Channels
  • n

    nyanshak

    1 year ago
    Label / Additional host query question <thread>
    Currently (as I understand it):
    osquery_label_update_interval
    and
    osquery_detail_update_interval
    both default to
    1h
    . An idea to improve this: • support per-query intervals (e.g., in the list of label queries, allow queryA to run once per hour and queryB runs once every 24h) I know that intervals here are highly correlated to load, so this might not actually be feasible.
    Probably separate idea: • For label / detail queries, it would be nice to support
    run-once
    semantics (to only collect the data one time). It would be good to be able to have different intervals for labels for different *Teams*. I expect at least the interval part of this will already be supported when teams comes out 🤔 • For scheduled queries / if fleet adds auto-updating client (like launcher), it would be good if there were a way for the launcher to support
    run-immediately
    (optionally?) where scheduled queries are run once right away, as well as at every
    interval
    afterward.

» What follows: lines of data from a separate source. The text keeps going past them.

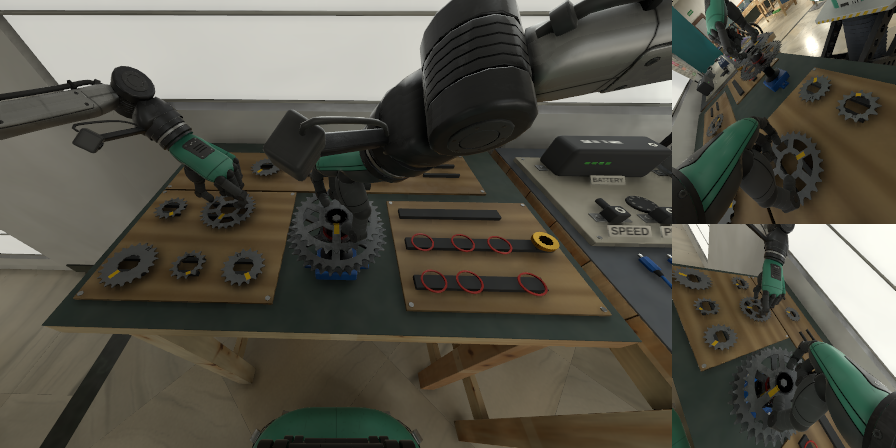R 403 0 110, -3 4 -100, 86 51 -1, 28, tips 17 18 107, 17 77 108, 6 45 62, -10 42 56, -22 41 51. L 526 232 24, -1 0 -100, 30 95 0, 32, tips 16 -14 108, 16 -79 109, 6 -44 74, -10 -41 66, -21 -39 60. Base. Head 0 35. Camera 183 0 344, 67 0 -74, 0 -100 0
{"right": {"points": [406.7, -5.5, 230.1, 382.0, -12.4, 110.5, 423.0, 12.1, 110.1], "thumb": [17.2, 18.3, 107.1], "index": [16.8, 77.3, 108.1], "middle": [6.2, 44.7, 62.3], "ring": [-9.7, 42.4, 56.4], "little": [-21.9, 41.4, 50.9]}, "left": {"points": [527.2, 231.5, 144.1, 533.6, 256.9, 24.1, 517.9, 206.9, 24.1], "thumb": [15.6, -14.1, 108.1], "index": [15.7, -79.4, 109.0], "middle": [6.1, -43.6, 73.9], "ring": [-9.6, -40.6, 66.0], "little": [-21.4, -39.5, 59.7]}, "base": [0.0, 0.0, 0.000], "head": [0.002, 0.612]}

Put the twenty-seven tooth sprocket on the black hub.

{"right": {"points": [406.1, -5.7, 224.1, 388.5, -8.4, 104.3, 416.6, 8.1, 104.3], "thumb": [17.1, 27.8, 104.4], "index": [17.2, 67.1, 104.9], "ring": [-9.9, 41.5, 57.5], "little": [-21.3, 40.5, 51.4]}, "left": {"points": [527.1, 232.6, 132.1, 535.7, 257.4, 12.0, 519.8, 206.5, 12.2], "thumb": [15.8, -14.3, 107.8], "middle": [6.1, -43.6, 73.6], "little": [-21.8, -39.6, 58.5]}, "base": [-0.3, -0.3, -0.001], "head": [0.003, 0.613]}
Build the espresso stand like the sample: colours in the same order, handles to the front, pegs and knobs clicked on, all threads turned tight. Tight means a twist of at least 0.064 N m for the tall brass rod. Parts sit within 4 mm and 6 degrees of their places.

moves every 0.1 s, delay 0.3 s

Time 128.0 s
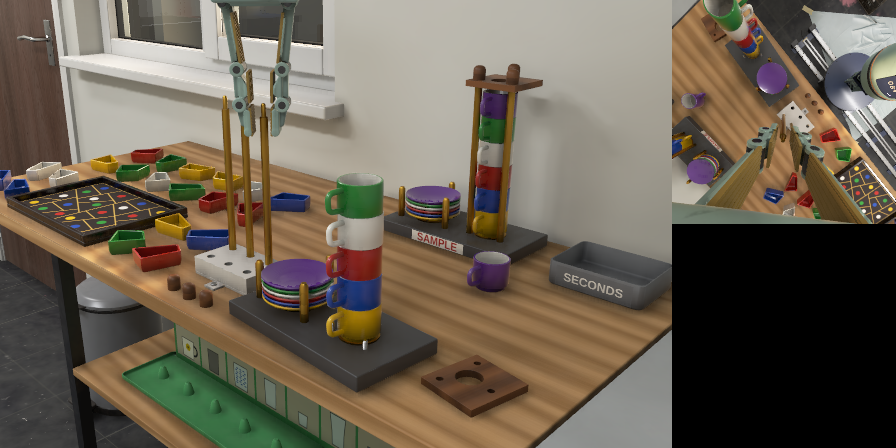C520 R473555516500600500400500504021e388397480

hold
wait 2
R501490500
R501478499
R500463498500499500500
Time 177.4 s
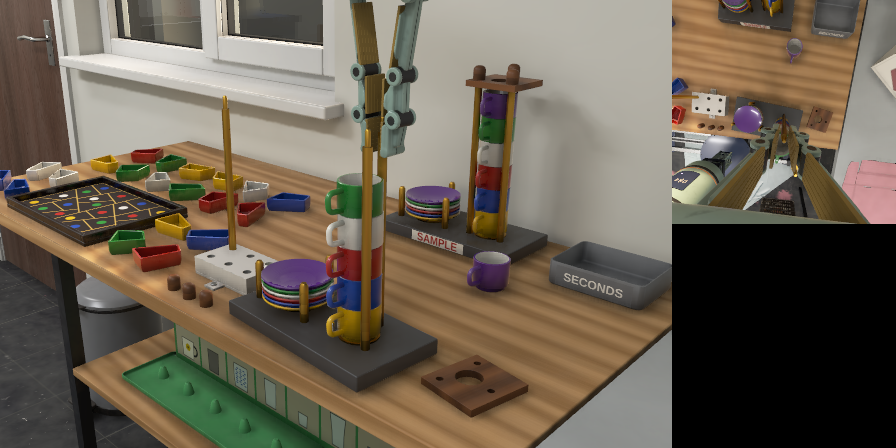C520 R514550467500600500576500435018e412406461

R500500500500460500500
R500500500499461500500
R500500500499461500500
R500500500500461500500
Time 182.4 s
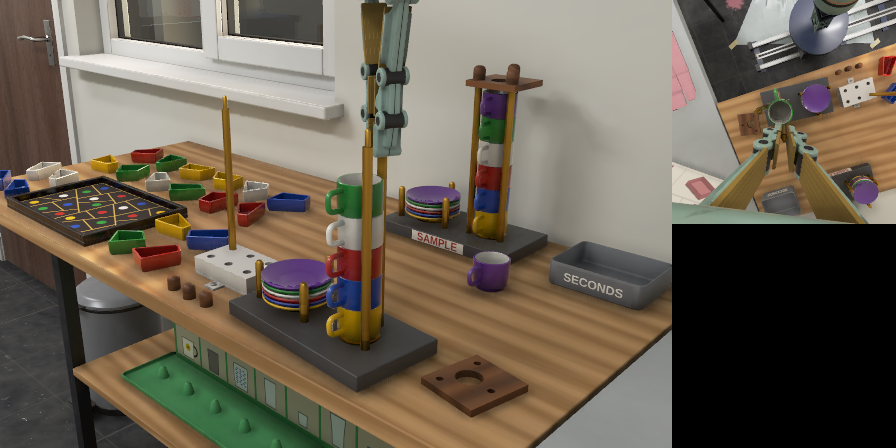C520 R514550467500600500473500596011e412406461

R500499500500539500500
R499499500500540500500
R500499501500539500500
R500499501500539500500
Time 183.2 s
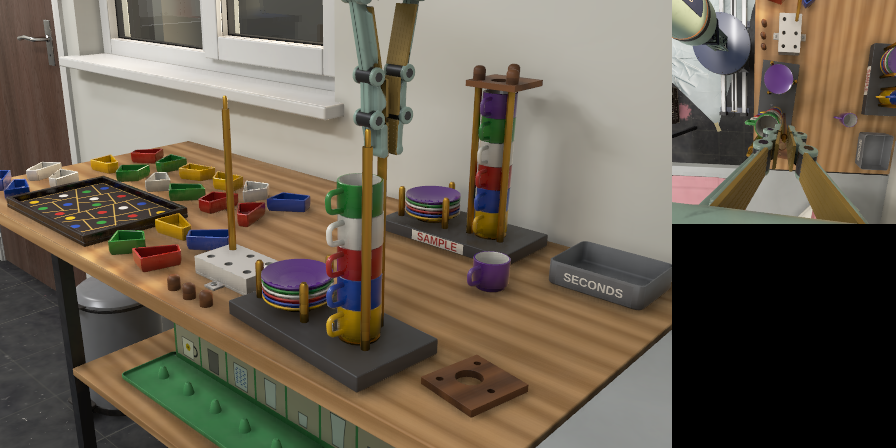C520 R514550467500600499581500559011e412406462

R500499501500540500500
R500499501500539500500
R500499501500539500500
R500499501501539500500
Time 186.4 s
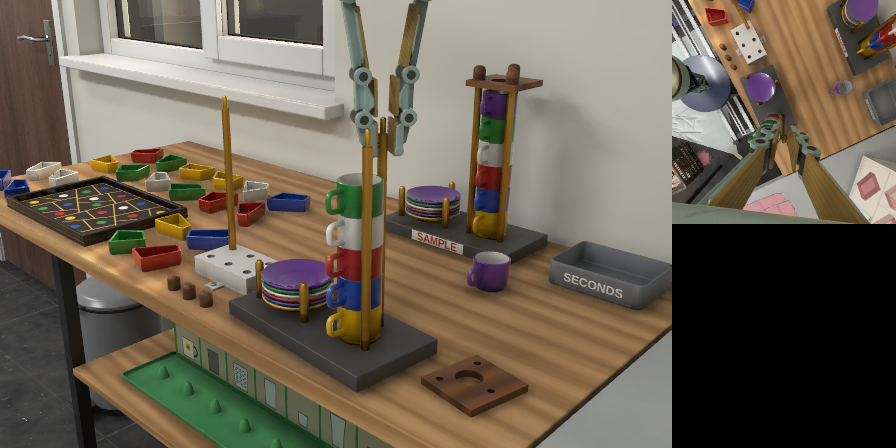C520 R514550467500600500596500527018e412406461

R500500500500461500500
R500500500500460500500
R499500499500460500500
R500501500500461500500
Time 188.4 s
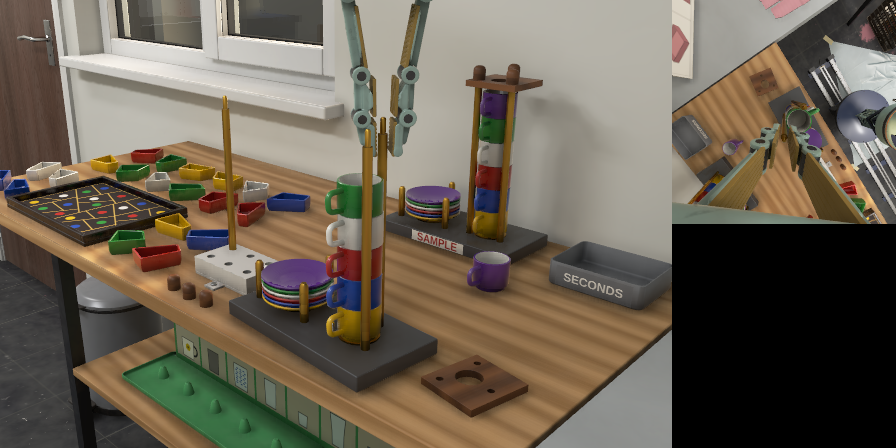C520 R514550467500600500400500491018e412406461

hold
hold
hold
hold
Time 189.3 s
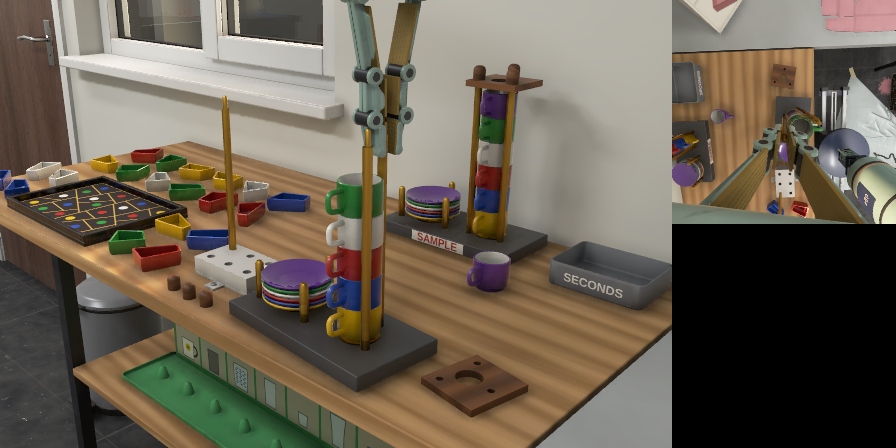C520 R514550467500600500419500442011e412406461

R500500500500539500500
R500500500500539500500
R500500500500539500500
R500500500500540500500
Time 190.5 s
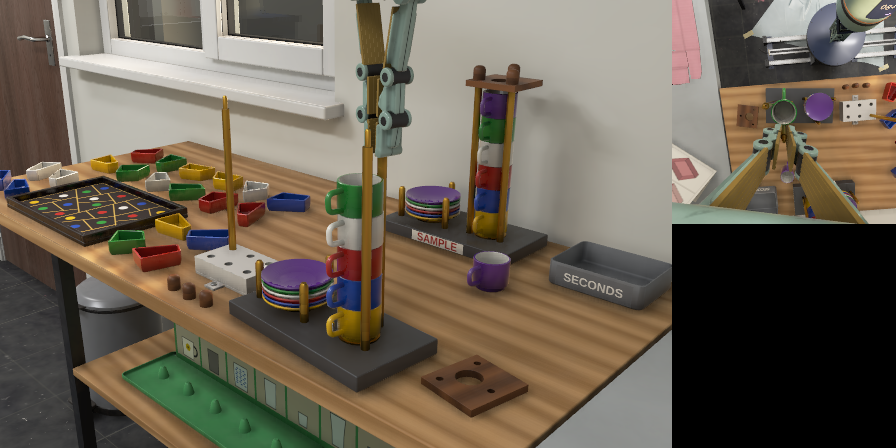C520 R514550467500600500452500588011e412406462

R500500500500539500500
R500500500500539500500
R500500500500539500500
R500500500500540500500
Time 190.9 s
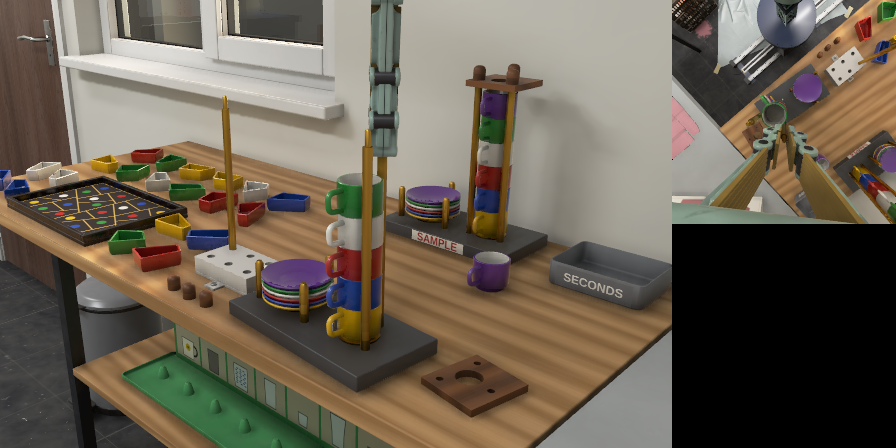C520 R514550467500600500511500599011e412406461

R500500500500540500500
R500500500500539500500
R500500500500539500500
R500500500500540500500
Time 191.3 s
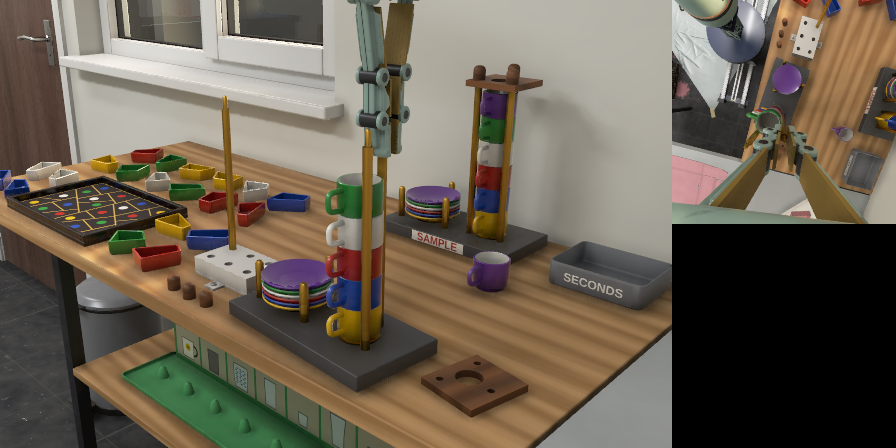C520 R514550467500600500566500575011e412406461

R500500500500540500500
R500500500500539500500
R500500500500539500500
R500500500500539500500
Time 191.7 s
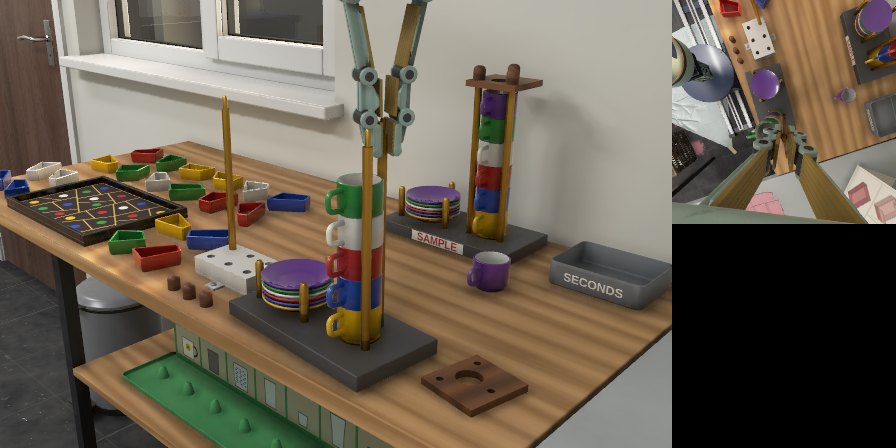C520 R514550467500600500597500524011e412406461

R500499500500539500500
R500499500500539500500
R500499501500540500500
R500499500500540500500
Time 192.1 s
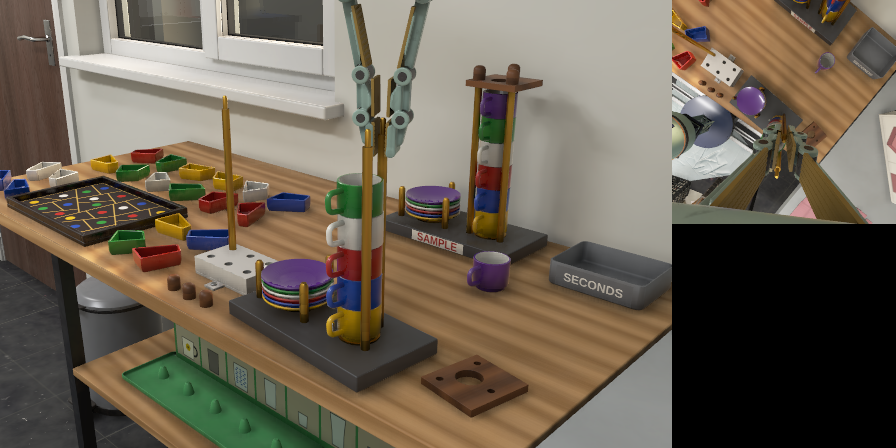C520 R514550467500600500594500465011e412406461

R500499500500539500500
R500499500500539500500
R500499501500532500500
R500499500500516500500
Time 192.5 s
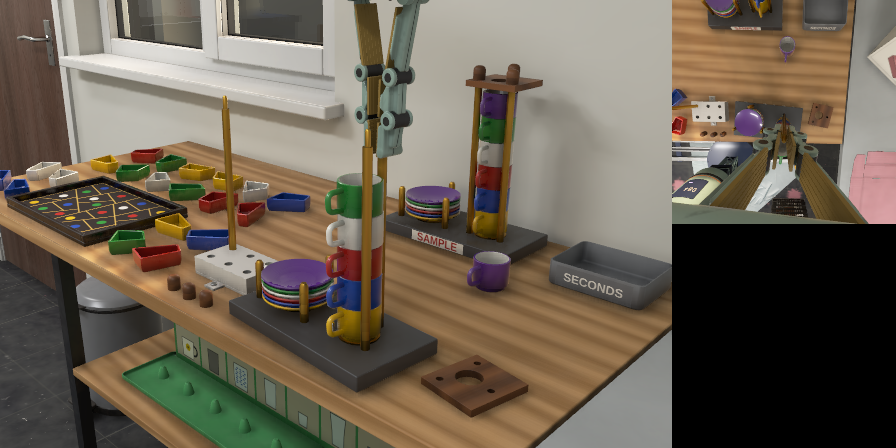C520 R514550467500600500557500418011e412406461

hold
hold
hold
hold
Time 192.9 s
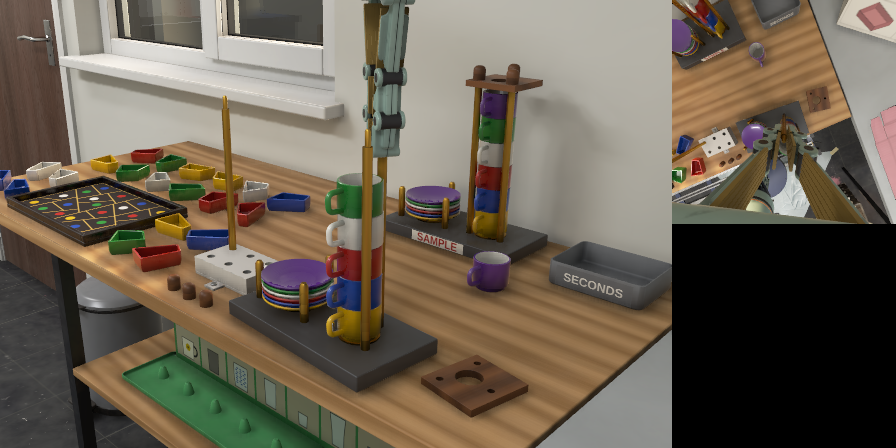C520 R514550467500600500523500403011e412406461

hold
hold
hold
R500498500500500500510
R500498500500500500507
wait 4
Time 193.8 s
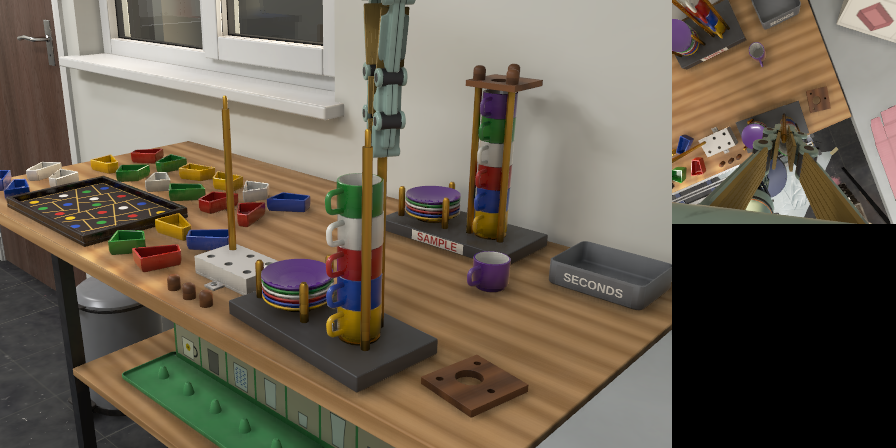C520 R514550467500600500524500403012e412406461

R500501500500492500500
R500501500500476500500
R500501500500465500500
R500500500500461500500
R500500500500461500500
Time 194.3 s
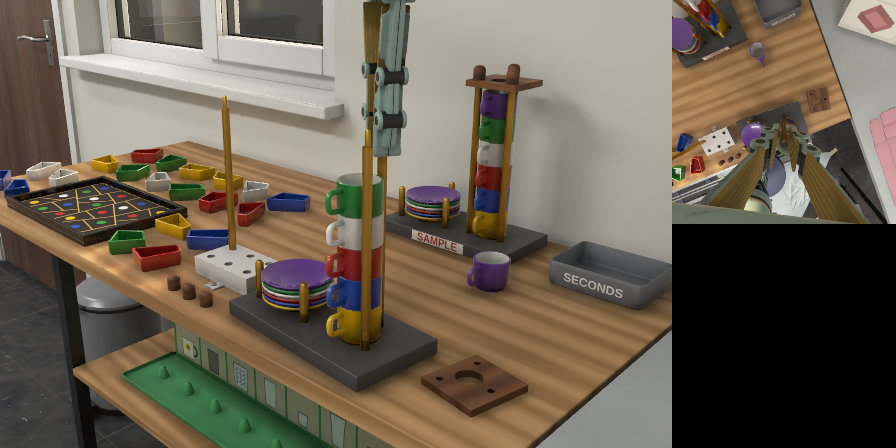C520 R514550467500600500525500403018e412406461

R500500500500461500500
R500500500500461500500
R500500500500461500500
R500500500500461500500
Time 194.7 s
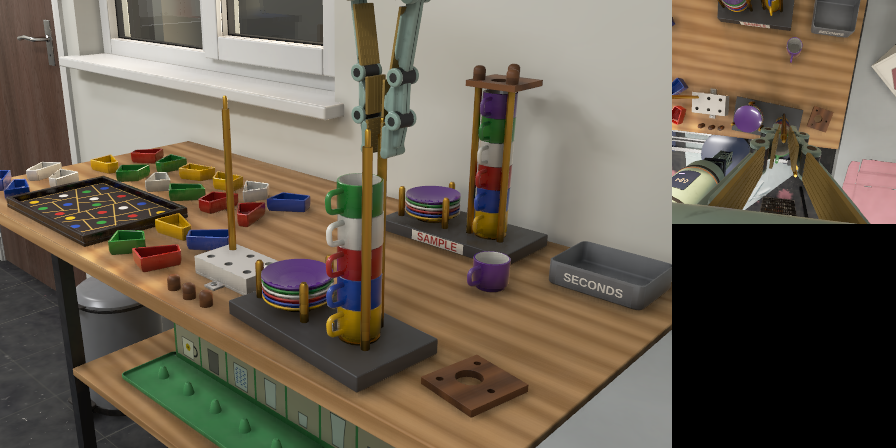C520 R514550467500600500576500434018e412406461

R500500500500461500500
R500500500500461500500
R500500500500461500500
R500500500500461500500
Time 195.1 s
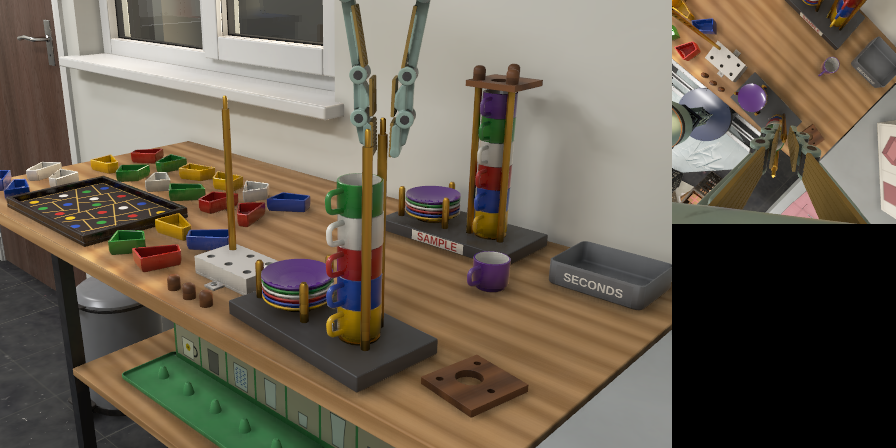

This is a perpetual annoyance of mine at osquery, and I have some ideas around why it's not supported right now 🤷‍♀️
  • Noah Talerman

    Noah Talerman

    1 year ago
    Hey @nyanshak why would it be helpful to support per-query update intervals? Are both the details and label use cases related to the updating the groups of hosts that are targeted? Is the motivation for
    run-once
    semantics for labels / details similar to the motivation for manual labels? From my understanding this motivation is tied to the result set never updating Lastly, why would it be helpful to have the
    run-immediately
    option? What annoyance would this help you get rid of.
  • n

    nyanshak

    1 year ago
    why would it be helpful to have the 
    run-immediately
     option? There's some queries that we want to run regularly, but infrequently. Because osquery waits until the first
    interval
    has passed to execute the query the first time, this means that ephemeral hosts will _never_ execute some queries. Even though we don't want these queries to run super-frequently (every 10 minutes, every hour, whatever), we _do_ want them to run.
    run-once
    ^ There are certain attributes in some environments that we _never_ change. To be more specific, in this env, hosts are created from an AMI and are immutable. If there is _ever_ any change, a new AMI would be build, the original instances destroyed, and new ones spun up to replace the original (old versioned) instances.
    And we could reduce the overhead of running osquery by only collecting the information once, as that's the only time it would be necessary.
    why would it be helpful to support per-query update intervals? Mostly that there are some attributes that never change or very infrequently change, so it's not useful to run at the same interval as other queries.
    Are both the details and label use cases related to the updating the groups of hosts that are targeted? Sort of related, not exactly the same.
    For details: collecting metadata about a host, some of which could only infrequently change (and needs different intervals). For labels: this is definitely for targeting hosts, but some attributes very rarely change, and we want to reduce overhead where we can.
  • Noah Talerman

    Noah Talerman

    1 year ago
    Even though we don’t want these queries to run super-frequently (every 10 minutes, every hour, whatever), we _do_ want them to run. This makes sense. Zach is planning on bringing up this use case during today’s osquery office hours (I believe office hours just started). The thought is that it makes sense for the solution you proposed, or a similar solution, to make its way into osquery
  • n

    nyanshak

    1 year ago
    👍 can't attend but may watch the recording after
  • Noah Talerman

    Noah Talerman

    1 year ago
    Sweet!
    I also now better understand the pain point for unnecessarily updating attributes. Thank you for the explanation. Is solving the “reducing osquery overhead” problem closer to a nice-to-have? A somewhat related question: Does providing proof of reducing osquery overhead allow for increased confidence in osquery’s performance and thus an easier time convincing other individuals of installing the agent? Or is there a different ultimate goal for the reducing of overhead?
  • n

    nyanshak

    1 year ago
    Does providing proof of reducing osquery overhead allow for increased confidence in osquery’s performance and thus an easier time convincing other individuals of installing the agent? Yes
    is there a different ultimate goal for the reducing of overhead? Ultimately, CPU cycles and memory used by osquery are costs incurred by thousands of machines, and may be the difference between (for example) running a t2.micro and t2.small instance (or whatever equivalent single upgrade instance class would be). It also costs more in network & storage costs, etc.
    While on an individual query basis, the cost may be small, but in aggregate with many queries across many hosts, the cost becomes larger and more meaningful.